32B loads from L1 take 2 cycles (it wasn't until Haswell that Intel made 32B loads a single-cycle operation). However, there are 2 load ports, so the sustained throughput is 32B per cycle (which we're not reaching).
Perhaps the loads need to be pipelined ahead of when they're used, to minimize having the ROB (re-order buffer) fill up when a load stalls? But the perf counters indicate a fairly high L1 cache hit rate, so hardware prefetch from L2 to L1 seems to be doing its job.
0.65 instructions per cycle is only about half way to saturating the vector FP adder. This is frustrating. Even IACA says the loop should run in 4 cycles per iteration. (i.e. saturate the load ports and port1 (where the FP adder lives)) :/
update: I guess L2 bandwidth was the problem after all. There aren't enough line-fill buffers to keep enough misses in flight to sustain the peak throughput every cycle. L2 sustained bandwidth is less than peak on Intel SnB / Haswell / Skylake CPUs.
See also Single Threaded Memory Bandwidth on Sandy Bridge (Intel forum thread, with much discussion about what limits throughput, and how latency * max_concurrency is one possible bottleneck. See also the "Latency Bound Platforms" part of the answer to Enhanced REP MOVSB for memcpy limited memory concurrency is a bottleneck for loads as well as stores, but for loads prefetch into L2 does mean you might not be limited purely by Line Fill buffers for outstanding L1D misses.
Reducing ARRAY_SIZE to 1008 (multiple of 16), and increasing N_TIMES by a factor of 10, brought the runtime down to 0.5s. That's 1.68 insns per cycle. (The inner loop is 7 total instructions for 4 FP adds, thus we are finally saturating the vector FP add unit, and the load ports.) Loop tiling is a much better solution, see below.
Intel CPUs only have 32k each L1-data and L1-instruction caches. I think your array would just barely fit in the 64kiB L1D on an AMD K10 (Istanbul) CPU, but not Bulldozer-family (16kiB L1D) or Ryzen (32kiB L1D).
Gcc's attempt to vectorize by broadcasting the same value into a parallel add doesn't seem so crazy. If it had managed to get this right (using multiple accumulators to hide latency), that would have allowed it to saturate the vector FP adder with only half the memory bandwidth. As-is, it was pretty much a wash, probably because of overhead in broadcasting.

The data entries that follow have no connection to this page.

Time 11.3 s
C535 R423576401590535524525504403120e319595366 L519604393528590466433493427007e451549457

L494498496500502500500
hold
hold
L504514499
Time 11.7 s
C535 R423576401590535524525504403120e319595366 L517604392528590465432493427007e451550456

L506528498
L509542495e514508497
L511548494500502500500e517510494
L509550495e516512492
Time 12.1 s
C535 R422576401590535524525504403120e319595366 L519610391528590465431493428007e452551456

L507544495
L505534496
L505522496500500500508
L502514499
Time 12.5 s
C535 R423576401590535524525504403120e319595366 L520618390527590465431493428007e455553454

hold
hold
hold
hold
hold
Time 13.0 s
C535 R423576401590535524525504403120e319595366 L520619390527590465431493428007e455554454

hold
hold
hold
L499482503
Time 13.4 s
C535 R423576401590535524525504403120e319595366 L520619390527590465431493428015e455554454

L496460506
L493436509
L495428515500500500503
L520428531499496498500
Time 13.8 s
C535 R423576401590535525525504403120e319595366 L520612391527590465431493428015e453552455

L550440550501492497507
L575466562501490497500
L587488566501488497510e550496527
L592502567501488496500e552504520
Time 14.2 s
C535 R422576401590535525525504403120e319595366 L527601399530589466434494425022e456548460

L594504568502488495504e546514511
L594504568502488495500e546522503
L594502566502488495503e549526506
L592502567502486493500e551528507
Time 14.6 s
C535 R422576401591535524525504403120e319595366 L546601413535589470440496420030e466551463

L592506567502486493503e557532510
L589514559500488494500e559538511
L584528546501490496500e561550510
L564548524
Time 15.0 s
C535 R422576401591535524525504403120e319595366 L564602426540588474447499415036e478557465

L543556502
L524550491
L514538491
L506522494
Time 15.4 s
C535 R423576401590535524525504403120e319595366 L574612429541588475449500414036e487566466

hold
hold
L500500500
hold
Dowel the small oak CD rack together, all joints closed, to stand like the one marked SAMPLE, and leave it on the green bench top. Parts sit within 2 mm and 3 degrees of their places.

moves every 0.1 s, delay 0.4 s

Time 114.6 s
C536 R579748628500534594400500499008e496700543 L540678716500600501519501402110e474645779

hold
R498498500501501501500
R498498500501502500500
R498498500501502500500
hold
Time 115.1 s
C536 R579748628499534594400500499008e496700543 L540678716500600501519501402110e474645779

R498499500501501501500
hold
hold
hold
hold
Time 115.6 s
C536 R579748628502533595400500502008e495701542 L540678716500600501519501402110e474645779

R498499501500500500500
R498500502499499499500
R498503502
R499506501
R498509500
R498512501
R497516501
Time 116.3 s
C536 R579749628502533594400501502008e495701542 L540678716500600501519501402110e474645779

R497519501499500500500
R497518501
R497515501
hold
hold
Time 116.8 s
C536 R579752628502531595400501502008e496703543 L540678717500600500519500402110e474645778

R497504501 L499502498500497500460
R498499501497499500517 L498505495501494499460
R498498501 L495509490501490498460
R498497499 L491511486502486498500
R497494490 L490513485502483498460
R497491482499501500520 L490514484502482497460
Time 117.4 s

Also, it's pretty silly. The N_TIMES is a just a make-work repeat. We don't actually want to optimize for doing the identical work multiple times. Unless we want to win at silly assignments like this. A source-level way to do this would be to increment i in the part of the code we're allowed to modify:
for (...) {
sum += a[j] + a[j] + a[j] + a[j];
}
i += 3; // The inner loop does 4 total iterations of the outer loop
More realistically, to deal with this you could interchange your loops (loop over the array once, adding each value N_TIMES times). I think I've read that Intel's compiler will sometimes do that for you.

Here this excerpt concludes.